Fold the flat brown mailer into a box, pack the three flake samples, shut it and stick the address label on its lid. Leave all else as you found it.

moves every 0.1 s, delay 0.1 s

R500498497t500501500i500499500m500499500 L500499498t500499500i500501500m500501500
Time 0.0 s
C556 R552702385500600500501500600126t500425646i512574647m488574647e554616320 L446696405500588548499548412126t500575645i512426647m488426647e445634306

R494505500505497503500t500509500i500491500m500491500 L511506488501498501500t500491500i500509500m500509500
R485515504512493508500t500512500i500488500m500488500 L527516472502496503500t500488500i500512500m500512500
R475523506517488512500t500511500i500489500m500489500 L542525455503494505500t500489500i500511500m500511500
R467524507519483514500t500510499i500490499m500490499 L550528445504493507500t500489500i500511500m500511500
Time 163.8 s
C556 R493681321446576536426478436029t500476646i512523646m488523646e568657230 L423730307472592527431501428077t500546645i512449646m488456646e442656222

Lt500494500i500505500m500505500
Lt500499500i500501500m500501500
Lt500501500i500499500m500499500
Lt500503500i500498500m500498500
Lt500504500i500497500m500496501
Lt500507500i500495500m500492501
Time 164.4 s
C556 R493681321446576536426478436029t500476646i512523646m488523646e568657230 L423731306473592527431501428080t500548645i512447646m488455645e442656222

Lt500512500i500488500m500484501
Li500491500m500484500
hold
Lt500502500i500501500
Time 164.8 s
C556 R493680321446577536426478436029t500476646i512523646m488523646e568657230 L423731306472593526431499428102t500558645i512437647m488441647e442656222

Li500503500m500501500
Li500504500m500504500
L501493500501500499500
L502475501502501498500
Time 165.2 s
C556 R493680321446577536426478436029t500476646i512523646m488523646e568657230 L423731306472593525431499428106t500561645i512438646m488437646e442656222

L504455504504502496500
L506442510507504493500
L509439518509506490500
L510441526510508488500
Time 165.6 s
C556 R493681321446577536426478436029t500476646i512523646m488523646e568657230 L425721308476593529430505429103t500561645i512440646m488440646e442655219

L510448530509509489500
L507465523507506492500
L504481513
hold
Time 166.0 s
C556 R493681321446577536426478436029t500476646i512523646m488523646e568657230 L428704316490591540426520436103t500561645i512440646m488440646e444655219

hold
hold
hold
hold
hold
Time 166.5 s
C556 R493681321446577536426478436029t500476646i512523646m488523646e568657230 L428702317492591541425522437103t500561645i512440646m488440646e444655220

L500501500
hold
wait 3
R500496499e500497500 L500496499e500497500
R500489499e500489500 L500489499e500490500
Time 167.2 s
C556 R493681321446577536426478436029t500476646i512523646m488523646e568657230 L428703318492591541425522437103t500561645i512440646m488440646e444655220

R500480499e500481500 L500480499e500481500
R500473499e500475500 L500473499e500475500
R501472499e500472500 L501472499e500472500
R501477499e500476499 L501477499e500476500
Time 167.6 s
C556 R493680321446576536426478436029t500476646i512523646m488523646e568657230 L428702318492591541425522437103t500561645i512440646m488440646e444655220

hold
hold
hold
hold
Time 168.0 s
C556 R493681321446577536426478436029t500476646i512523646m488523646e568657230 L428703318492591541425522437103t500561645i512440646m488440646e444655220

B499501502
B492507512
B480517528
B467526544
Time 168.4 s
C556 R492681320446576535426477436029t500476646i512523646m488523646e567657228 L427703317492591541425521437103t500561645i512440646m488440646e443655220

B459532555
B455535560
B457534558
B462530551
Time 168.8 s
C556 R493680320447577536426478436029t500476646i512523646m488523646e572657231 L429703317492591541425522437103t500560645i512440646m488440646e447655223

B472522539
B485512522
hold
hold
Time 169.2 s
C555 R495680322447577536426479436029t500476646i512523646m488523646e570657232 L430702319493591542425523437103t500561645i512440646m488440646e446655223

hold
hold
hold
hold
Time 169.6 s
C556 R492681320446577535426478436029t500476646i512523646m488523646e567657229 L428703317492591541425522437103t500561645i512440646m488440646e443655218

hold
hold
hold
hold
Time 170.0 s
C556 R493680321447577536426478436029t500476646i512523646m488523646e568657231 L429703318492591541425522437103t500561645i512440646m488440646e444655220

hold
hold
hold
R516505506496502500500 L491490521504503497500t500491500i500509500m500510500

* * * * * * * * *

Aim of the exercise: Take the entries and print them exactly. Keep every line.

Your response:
Fold the flat brown mailer into a box, pack the three flake samples, shut it and stick the address label on its lid. Leave all else as you found it.

moves every 0.1 s, delay 0.1 s

R500498497t500501500i500499500m500499500 L500499498t500499500i500501500m500501500
Time 0.0 s
C556 R552702385500600500501500600126t500425646i512574647m488574647e554616320 L446696405500588548499548412126t500575645i512426647m488426647e445634306

R494505500505497503500t500509500i500491500m500491500 L511506488501498501500t500491500i500509500m500509500
R485515504512493508500t500512500i500488500m500488500 L527516472502496503500t500488500i500512500m500512500
R475523506517488512500t500511500i500489500m500489500 L542525455503494505500t500489500i500511500m500511500
R467524507519483514500t500510499i500490499m500490499 L550528445504493507500t500489500i500511500m500511500
Time 163.8 s
C556 R493681321446576536426478436029t500476646i512523646m488523646e568657230 L423730307472592527431501428077t500546645i512449646m488456646e442656222

Lt500494500i500505500m500505500
Lt500499500i500501500m500501500
Lt500501500i500499500m500499500
Lt500503500i500498500m500498500
Lt500504500i500497500m500496501
Lt500507500i500495500m500492501
Time 164.4 s
C556 R493681321446576536426478436029t500476646i512523646m488523646e568657230 L423731306473592527431501428080t500548645i512447646m488455645e442656222

Lt500512500i500488500m500484501
Li500491500m500484500
hold
Lt500502500i500501500
Time 164.8 s
C556 R493680321446577536426478436029t500476646i512523646m488523646e568657230 L423731306472593526431499428102t500558645i512437647m488441647e442656222

Li500503500m500501500
Li500504500m500504500
L501493500501500499500
L502475501502501498500
Time 165.2 s
C556 R493680321446577536426478436029t500476646i512523646m488523646e568657230 L423731306472593525431499428106t500561645i512438646m488437646e442656222

L504455504504502496500
L506442510507504493500
L509439518509506490500
L510441526510508488500
Time 165.6 s
C556 R493681321446577536426478436029t500476646i512523646m488523646e568657230 L425721308476593529430505429103t500561645i512440646m488440646e442655219

L510448530509509489500
L507465523507506492500
L504481513
hold
Time 166.0 s
C556 R493681321446577536426478436029t500476646i512523646m488523646e568657230 L428704316490591540426520436103t500561645i512440646m488440646e444655219

hold
hold
hold
hold
hold
Time 166.5 s
C556 R493681321446577536426478436029t500476646i512523646m488523646e568657230 L428702317492591541425522437103t500561645i512440646m488440646e444655220

L500501500
hold
wait 3
R500496499e500497500 L500496499e500497500
R500489499e500489500 L500489499e500490500
Time 167.2 s
C556 R493681321446577536426478436029t500476646i512523646m488523646e568657230 L428703318492591541425522437103t500561645i512440646m488440646e444655220

R500480499e500481500 L500480499e500481500
R500473499e500475500 L500473499e500475500
R501472499e500472500 L501472499e500472500
R501477499e500476499 L501477499e500476500
Time 167.6 s
C556 R493680321446576536426478436029t500476646i512523646m488523646e568657230 L428702318492591541425522437103t500561645i512440646m488440646e444655220

hold
hold
hold
hold
Time 168.0 s
C556 R493681321446577536426478436029t500476646i512523646m488523646e568657230 L428703318492591541425522437103t500561645i512440646m488440646e444655220

B499501502
B492507512
B480517528
B467526544
Time 168.4 s
C556 R492681320446576535426477436029t500476646i512523646m488523646e567657228 L427703317492591541425521437103t500561645i512440646m488440646e443655220

B459532555
B455535560
B457534558
B462530551
Time 168.8 s
C556 R493680320447577536426478436029t500476646i512523646m488523646e572657231 L429703317492591541425522437103t500560645i512440646m488440646e447655223

B472522539
B485512522
hold
hold
Time 169.2 s
C555 R495680322447577536426479436029t500476646i512523646m488523646e570657232 L430702319493591542425523437103t500561645i512440646m488440646e446655223

hold
hold
hold
hold
Time 169.6 s
C556 R492681320446577535426478436029t500476646i512523646m488523646e567657229 L428703317492591541425522437103t500561645i512440646m488440646e443655218

hold
hold
hold
hold
Time 170.0 s
C556 R493680321447577536426478436029t500476646i512523646m488523646e568657231 L429703318492591541425522437103t500561645i512440646m488440646e444655220

hold
hold
hold
R516505506496502500500 L491490521504503497500t500491500i500509500m500510500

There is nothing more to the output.